Once I retired in September 2015, free from the stress of my career, I had time to think--and I realized that I had finally recovered from that trauma, and was ready to go back.

And, once I started praying again, I quickly learned that it was actually my fault that I chose so badly--not God's--because I had failed to spend sufficient time in discernment (long story there).

If you are Catholic, you know that the route to returning to the practice of Faith involves going to Confession, and so I did that on a stormy night in November.  Hoping to be the only one there because of the bad weather, I was rewarded: the darkened church was empty except for me, the priest, and the sacristan.

I am usually not a very good listener, but that night, the Holy Spirit spoke through the words of Fr. Rafael, as he casually commented while listening to my story, that he believed I had made a mistake in not trying religious life again after leaving the Dominicans.  It was a remark that was to come back to haunt me during the months that followed.

For those first few days, however, I walked around in a kind of ecstasy, because God was flooding me with joy as I experienced the incredible relief accompanying the realization that I was back, and no longer tormented with guilt. 

I felt compelled to do something to try to express my gratitude for being received back into the fold, and so I decided to consecrate my life to God, and try to live according to the Evangelical Counsels for the rest of my life--the same promises I had made when I took my Vows as a Dominican.  

I found a formula for a private Consecration on the internet, and customized it --then went before The Blessed Sacrament to offer myself to God for the rest of my life.  To commemorate this, I bought a little silver ring and got Fr. Rafael to bless it, so I would constantly be reminded of my promise.  I have never taken that ring off, except for a few hours during surgery last month. 

It is almost impossible to believe how much my life has changed in only three years.  During 2016, I became active in my parish, and rapidly acquired a host of new friends--after years of being a person who didn't have any friends and didn't want any, I metamorphosed into a person who loved having friends and knew I needed them!

However, by March 2016, I had become consumed with grief, as I gradually recognized that Fr.
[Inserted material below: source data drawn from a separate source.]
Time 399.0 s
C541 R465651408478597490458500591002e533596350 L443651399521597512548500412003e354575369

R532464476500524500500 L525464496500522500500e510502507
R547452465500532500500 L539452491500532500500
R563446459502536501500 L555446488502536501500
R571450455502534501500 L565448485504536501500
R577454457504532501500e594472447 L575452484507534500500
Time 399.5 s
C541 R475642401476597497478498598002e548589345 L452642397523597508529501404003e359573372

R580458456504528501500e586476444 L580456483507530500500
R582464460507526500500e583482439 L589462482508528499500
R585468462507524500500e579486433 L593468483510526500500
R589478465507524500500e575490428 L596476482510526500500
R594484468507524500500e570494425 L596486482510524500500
Rafael was right: that I really had been called to religious life, but that I had "blown it," and that there was no way to rectify the tragic error I had made.  

Then, the miracle occurred, the miracle that had been "in process" ever since that night in the Confessional.  In my despair, God answered me, and in an almost unbelievable way, connected me with the Sisters of St. Joseph of Concordia, Kansas--and I became a Candidate preparing to join their Community!
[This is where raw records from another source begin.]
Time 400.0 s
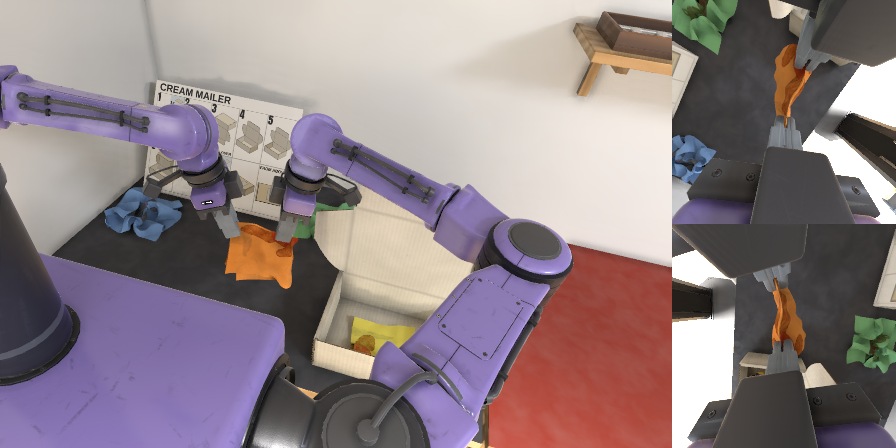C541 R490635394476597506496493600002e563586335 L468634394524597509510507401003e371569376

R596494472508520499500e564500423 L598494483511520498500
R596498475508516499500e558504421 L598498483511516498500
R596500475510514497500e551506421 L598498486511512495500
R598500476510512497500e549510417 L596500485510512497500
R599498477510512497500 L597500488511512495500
In December of 2016, in another fit of desperation, I signed up for an online therapy service called TalkSpace, and met a person who would change my life, Joe Paglia.  Over the course of the next 2 years as he worked with me, I was able to overcome the consuming and debilitating rage I had towards my mother, and--because he is such a beautiful soul--Joe gradually took on the role of spiritual director for me, giving me the courage to work toward rearranging my life to make it possible for me to move to Kansas to be with the Sisters.

I am there now!  Living at Manna House of Prayer as a Novice, preparing to make Canonical Vows in October 2019.  If anyone had told me in 2015 that this would happen, I would have told them they were crazy, because it's impossible... and yet, here I am! 
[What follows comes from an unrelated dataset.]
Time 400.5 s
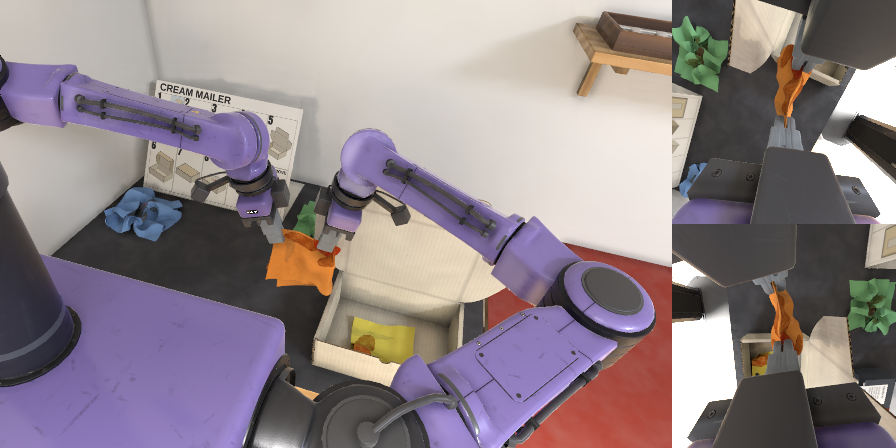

I began this blog because I hoped that people who do not believe that God really exists... that He loves us... that miracles really do happen... and that He will answer prayers--would somehow discover and read my story--and that is still my hope.  May God grant that if you are reading this, you too will come to accept His Love and give your heart to Him.  Believe me when I tell you that true joy will be yours, if you do.  God bless you!